When I asked why mom wasn't home or dad wasn't home, they used to tell me they were working late. When, I found out, it clicked in my head. They had the time...they just didn't want to spend it with me. How many nights did I have to make my own dinner? How many times did I tell my teachers, my parents were late to pick me up because they were busy at work.
How many of them knew what was actually happening. It's not a large town, they knew, I'm sure.
• When I figured it out, they were not there for me. When I needed them the most, they left me in my room to cry it out.
The one moment that will forever be burned into my brain (that and of course finding my mother on that couch with that stranger): After I found out and we got home, I was having a panic attack (my fingers were crossing up, I was hyperventilating, I couldn't move my limbs, my windpipe felt like it was closing, my lips and tongue went numb,
and my vision was getting black spots to appear in-front of it), in that moment, I saw my mother looking at the mirror and putting on lipstick. We had just gotten home from me having caught her with another man in his house, an image that troubled me so deeply that I had just jumped out of the car because the situation had made it hard for me to breathe.
In the midst of this panic-attack, she was preparing to go back. After I calmed down, I begged (on my knees, gripping her legs, tears literally rolling down my cheeks) for her to stay. She promised me she would...but then she left. I watched her walk out an hour (maybe 2) after the promise she made to me. She went back to his house, and I knew what was happening there.

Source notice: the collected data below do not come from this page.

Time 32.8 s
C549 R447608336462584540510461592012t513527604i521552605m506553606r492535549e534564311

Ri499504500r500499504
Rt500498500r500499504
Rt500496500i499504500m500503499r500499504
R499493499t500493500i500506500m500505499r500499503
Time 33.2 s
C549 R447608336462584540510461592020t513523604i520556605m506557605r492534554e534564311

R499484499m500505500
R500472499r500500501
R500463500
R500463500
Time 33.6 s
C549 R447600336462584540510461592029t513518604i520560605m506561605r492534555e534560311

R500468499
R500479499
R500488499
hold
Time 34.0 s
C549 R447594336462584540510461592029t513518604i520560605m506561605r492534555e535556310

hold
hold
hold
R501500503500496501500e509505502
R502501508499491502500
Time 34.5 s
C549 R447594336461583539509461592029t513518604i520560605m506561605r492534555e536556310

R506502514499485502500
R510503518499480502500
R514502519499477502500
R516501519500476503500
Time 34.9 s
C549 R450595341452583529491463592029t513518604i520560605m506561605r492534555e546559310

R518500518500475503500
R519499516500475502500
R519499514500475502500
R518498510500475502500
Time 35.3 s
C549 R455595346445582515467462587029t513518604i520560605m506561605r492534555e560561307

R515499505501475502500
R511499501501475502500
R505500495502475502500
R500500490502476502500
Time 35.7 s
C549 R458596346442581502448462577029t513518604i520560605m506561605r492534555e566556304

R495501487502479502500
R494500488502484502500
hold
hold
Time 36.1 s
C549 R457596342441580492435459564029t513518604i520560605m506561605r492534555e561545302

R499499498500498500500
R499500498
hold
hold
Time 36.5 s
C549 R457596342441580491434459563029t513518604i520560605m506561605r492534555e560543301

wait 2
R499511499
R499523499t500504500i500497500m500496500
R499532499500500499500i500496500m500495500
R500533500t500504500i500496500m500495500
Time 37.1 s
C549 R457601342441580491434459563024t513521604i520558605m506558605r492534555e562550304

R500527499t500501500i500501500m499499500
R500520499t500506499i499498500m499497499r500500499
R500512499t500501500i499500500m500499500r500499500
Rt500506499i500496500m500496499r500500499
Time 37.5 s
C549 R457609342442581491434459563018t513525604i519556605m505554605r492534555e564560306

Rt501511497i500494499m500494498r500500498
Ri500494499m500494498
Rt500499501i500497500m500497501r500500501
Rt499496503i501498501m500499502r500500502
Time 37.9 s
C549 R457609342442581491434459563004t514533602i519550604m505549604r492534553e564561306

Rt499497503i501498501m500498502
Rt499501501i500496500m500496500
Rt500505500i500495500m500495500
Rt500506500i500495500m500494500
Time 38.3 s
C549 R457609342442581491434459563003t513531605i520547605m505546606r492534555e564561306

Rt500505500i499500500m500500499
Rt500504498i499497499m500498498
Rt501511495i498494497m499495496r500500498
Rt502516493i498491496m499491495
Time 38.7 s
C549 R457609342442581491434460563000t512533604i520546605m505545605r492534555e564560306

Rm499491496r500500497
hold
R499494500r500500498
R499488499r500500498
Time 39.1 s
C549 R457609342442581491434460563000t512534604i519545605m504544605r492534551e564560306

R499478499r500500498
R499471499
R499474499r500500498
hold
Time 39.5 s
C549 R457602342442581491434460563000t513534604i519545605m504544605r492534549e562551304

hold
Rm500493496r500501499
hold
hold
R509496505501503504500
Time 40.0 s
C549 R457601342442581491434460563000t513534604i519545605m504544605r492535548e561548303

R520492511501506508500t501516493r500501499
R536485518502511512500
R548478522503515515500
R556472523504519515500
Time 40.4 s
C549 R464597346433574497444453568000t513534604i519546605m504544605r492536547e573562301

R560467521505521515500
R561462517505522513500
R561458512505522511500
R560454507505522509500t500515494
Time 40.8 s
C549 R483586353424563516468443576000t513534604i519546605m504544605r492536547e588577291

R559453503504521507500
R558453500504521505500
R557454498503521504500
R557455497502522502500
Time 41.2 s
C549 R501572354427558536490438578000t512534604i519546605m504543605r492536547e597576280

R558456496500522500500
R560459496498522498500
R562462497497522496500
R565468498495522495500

She didn't come home all night and I just cried the whole night. This hit me so hard...I meant nothing to them. I genuinely thought I was going to die but she rather spend that time with him. I always viewed my mother as caring but that's because she never had to give anything up for it. When I asked her to stay...she had a choice to make.
To show me she loved me and be there or to get her carnal desires fulfilled. She chose the latter and it was devastating.
• My whole life, they told me to focus on my studies. They told me that I shouldn't date (my mother said this especially) as it would effect my grades. They sold me on the idea that a marriage is between a man and a woman.
Then one day, I find out my mother is sleeping with a stranger, and everything fell. It made no sense, and they just said...well this is who we are. Accept it. These people never even gave me the sex talk. I was so ashamed of myself my whole life. Then I find out one day, that their carnal desires are blessings, mine are sins.
• The last thing was they never stopped for me. I got them to stop for a month barely (but even then, they just made it much more discrete. I know they visited them when I was at practice...that's just a gut feeling). I begged them that I couldn't handle this, just to please please please stop this. They didn't. After a month it was back to normal, but this time they just went about it like nothing happened.
1ST EDIT: This took some self-reflection and a little too much time to dig out memories that I had blocked out. Also, if you know cheap therapy options, please send those to me.
2ND EDIT: Everyone is sending me direct messages saying that I shouldn't reconnect with my parents and that my fiance shouldn't be pushing me to reconnect with them.
She isn't, not anymore. Not since, I've sort explained all this. If anything she has told me that I shouldn't, and maybe its best if I leave that door closed. I want to see them again, I want to read them exactly what I wrote above but in first-person and look them in eyes while doing it.